We saw the out-buildings topple and fall, the cook’s camps, and then, before our horrified eyes, we saw the shack containing the two men, start – stop – start again like a houseboat setting forth; and then with a violent swerve, topple and swing end -over-end in the raging torrent. The men we did not see – their bodies were recovered days later, covered with debris, miles down the river.
Downstream the big iron bridge toppled and fell sideways, halting on its side, with the floor-boards upright, catching the full force of the current. Thus it travelled down river for over a mile, twisting and grating over the rocks and gravel, nor did it stop until the river widened into the intervales of the first farm. All down through the valley the water covered the intervales and meadows. Cattle, pigs and sheep were drowned in their barns and pastures. People and animals were taken from their homes by boat or raft.
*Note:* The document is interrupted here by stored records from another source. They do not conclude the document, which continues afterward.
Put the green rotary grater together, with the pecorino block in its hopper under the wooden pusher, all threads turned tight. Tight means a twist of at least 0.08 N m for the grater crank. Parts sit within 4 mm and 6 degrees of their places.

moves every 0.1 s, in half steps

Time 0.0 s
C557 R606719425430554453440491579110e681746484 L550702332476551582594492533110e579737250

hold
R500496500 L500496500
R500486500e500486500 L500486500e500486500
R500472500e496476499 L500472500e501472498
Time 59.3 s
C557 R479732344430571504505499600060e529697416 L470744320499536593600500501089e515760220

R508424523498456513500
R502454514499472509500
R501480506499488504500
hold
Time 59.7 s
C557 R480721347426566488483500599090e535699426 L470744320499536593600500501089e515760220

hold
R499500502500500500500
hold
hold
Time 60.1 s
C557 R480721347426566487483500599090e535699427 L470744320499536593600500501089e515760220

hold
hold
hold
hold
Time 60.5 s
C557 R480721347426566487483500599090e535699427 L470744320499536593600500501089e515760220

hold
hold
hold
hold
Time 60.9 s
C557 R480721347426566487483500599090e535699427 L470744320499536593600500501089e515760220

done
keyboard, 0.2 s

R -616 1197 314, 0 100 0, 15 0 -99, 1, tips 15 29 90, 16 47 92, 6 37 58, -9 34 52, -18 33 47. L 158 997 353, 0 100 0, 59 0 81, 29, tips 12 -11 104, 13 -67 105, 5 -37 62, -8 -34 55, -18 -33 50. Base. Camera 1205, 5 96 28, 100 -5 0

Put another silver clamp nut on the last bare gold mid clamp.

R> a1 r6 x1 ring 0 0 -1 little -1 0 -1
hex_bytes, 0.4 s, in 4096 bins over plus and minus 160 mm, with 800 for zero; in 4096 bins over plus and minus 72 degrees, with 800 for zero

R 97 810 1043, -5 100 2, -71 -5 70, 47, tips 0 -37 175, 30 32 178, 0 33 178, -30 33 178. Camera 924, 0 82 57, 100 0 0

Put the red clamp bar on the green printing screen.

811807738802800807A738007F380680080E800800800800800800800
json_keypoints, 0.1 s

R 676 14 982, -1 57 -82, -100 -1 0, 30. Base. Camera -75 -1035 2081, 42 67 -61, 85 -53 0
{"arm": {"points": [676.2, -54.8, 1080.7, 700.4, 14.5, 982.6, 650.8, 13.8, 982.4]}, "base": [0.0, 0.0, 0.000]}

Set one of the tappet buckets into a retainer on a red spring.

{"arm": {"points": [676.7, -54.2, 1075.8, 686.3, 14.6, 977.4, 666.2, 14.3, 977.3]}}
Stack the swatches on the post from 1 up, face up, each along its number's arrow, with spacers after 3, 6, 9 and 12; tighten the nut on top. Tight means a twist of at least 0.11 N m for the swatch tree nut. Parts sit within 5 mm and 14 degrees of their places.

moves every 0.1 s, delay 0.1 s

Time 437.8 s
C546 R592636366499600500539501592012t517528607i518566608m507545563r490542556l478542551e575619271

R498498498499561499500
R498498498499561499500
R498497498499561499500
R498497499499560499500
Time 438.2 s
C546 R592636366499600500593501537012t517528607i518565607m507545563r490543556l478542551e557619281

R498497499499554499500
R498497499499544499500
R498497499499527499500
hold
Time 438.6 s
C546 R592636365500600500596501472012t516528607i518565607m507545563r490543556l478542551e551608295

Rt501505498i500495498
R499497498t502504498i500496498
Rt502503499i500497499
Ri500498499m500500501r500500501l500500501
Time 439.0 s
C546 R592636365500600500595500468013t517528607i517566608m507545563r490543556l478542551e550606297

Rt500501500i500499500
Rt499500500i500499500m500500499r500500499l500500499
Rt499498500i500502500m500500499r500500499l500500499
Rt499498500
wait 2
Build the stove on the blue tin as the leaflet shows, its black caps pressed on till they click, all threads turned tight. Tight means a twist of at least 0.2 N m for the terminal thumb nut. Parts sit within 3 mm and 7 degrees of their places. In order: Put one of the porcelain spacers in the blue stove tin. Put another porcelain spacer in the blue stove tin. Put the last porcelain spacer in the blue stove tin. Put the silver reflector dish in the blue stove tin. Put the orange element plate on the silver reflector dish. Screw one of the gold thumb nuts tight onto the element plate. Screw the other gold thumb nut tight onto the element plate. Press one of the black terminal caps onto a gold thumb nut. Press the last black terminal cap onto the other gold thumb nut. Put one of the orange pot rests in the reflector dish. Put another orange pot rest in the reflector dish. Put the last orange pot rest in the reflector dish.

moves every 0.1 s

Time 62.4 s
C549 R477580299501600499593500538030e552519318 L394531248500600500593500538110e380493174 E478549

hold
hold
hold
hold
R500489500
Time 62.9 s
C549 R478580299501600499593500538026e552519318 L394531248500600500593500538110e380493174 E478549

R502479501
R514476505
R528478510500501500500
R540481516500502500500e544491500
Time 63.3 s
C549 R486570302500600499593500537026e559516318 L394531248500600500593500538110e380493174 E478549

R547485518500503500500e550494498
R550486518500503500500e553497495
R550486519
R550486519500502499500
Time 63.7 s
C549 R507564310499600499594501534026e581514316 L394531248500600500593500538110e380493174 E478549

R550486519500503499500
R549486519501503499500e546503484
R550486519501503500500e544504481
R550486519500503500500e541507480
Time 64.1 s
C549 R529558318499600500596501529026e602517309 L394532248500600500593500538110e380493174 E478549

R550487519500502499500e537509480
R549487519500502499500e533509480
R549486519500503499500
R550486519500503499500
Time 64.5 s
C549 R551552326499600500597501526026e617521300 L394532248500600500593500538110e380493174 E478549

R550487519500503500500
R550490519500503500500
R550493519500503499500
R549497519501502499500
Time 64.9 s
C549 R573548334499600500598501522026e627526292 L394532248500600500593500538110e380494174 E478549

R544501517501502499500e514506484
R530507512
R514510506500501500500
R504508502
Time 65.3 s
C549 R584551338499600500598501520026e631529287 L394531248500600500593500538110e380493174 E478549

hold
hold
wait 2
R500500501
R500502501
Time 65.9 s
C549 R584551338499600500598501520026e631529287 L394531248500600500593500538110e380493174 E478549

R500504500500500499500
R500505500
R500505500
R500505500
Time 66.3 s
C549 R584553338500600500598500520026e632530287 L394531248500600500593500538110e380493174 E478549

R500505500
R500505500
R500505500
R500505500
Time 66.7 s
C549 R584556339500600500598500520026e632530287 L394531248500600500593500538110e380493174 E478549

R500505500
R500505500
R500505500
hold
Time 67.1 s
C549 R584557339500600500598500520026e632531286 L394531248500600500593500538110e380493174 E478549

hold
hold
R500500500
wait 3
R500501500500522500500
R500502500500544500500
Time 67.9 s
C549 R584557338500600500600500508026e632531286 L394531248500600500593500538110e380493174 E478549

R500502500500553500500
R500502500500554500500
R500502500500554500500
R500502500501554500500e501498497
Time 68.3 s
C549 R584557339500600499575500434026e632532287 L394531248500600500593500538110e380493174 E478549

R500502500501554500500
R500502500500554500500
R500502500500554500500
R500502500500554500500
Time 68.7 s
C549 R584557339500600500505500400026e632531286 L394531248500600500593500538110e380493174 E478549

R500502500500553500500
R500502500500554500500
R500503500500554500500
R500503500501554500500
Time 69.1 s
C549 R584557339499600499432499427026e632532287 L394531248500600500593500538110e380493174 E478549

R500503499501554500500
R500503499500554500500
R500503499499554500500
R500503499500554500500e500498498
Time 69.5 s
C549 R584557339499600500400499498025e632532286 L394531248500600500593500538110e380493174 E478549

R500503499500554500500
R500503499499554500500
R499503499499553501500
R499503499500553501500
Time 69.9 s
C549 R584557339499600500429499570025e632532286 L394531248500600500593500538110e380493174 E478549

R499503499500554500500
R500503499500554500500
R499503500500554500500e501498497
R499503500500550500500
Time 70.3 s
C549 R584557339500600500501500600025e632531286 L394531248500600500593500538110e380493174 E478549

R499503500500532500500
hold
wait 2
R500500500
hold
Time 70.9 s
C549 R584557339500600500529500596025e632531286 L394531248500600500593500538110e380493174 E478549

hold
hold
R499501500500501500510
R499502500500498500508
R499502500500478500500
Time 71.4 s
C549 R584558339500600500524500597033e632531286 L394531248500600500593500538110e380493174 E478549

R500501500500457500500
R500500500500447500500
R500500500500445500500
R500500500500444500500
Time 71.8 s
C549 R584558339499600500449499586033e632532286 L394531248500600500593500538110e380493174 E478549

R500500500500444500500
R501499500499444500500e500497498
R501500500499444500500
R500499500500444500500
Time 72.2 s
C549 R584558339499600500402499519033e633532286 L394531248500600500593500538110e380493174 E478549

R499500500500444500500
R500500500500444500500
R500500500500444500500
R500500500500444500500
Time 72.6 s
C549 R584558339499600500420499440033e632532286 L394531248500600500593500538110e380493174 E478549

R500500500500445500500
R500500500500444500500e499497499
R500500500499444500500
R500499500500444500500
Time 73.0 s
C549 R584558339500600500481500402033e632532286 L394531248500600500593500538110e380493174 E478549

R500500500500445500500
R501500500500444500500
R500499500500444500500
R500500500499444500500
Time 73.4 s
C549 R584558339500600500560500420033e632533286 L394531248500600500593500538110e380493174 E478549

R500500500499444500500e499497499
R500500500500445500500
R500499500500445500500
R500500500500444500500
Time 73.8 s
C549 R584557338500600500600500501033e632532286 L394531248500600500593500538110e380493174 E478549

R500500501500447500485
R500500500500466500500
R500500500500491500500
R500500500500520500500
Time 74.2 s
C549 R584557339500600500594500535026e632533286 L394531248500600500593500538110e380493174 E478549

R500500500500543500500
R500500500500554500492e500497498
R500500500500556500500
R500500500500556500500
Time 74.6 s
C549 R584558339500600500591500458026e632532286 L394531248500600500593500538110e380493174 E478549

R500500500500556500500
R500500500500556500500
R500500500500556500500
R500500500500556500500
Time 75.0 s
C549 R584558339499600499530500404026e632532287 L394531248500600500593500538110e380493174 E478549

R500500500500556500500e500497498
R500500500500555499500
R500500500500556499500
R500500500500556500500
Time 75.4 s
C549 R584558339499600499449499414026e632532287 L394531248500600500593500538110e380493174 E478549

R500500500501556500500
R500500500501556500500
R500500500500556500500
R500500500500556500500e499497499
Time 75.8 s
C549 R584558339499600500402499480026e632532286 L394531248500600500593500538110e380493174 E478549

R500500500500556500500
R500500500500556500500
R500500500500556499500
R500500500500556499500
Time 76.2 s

But we on the deal pile, knew nothing of this until much later. All day we sat there, and all day the water raged around us. Late in the afternoon the water seemed to quiet a bit, and less flotsam banged past. Then, and then only, we saw signs of rescue – a brave man took his life in his hands, and avoiding the rubbish as well as he could, and swimming with the current, he brought us a life line and we were taken off. We were cold and stiff, but no one in serious condition; the deal carrier being the worst, as he had clung all day, to the tree.
Sometimes in the night, I think I hear the rushing of water or when the house trembles in a high wind, I remember how that lumber pile shuddered; but it was an experience I would just as soon forget!
This account is included in Stories of the Stewiacke Valley, which were collected and printed during the Stewiacke Valley Bicentennial celebrations in 1980.